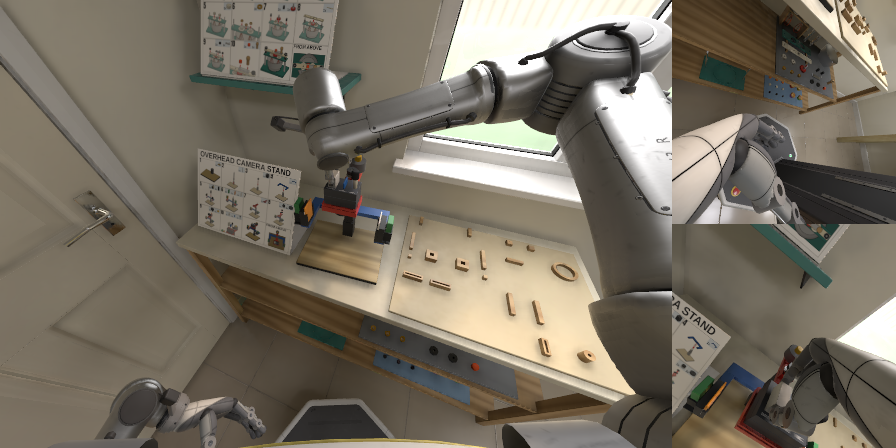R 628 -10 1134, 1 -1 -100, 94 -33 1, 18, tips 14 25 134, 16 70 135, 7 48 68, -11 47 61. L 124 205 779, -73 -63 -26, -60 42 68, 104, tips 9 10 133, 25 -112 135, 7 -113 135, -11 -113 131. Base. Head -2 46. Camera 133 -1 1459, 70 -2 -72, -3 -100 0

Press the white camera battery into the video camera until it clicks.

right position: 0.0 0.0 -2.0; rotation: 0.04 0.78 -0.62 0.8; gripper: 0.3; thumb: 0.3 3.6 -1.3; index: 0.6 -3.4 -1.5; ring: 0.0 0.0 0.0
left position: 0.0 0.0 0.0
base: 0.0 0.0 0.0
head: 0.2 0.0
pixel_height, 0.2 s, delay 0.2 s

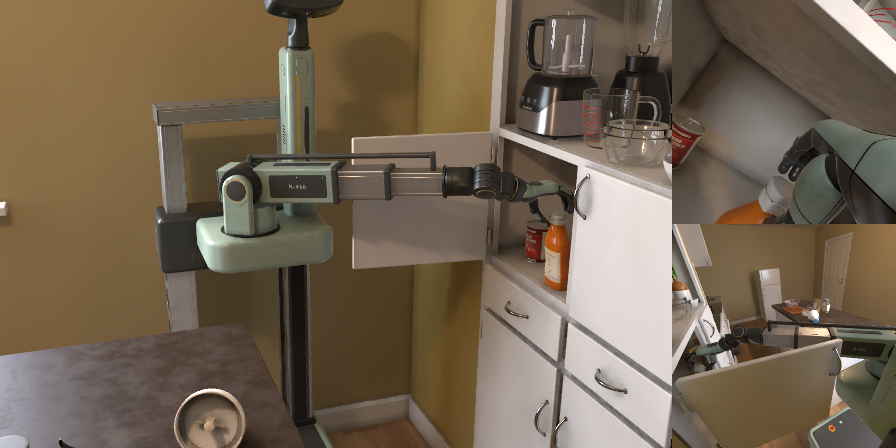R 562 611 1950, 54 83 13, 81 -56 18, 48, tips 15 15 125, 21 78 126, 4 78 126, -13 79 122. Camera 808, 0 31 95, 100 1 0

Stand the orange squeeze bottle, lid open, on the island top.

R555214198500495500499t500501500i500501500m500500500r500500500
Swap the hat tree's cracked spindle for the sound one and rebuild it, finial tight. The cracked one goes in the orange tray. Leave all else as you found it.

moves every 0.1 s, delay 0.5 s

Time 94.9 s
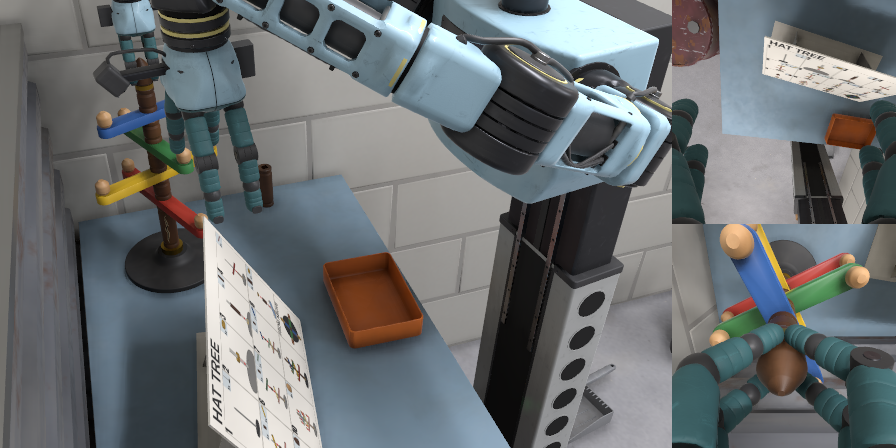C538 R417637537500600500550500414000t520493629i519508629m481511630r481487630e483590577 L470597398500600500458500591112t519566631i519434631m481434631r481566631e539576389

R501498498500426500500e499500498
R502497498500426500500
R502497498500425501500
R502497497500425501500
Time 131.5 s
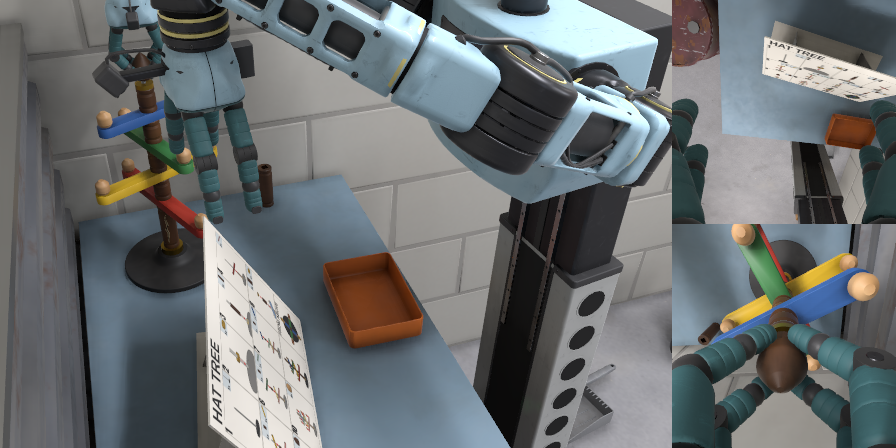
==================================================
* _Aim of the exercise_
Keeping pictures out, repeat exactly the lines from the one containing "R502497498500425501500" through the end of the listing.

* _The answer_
R502497498500425501500
R502497497500425501500
Time 131.5 s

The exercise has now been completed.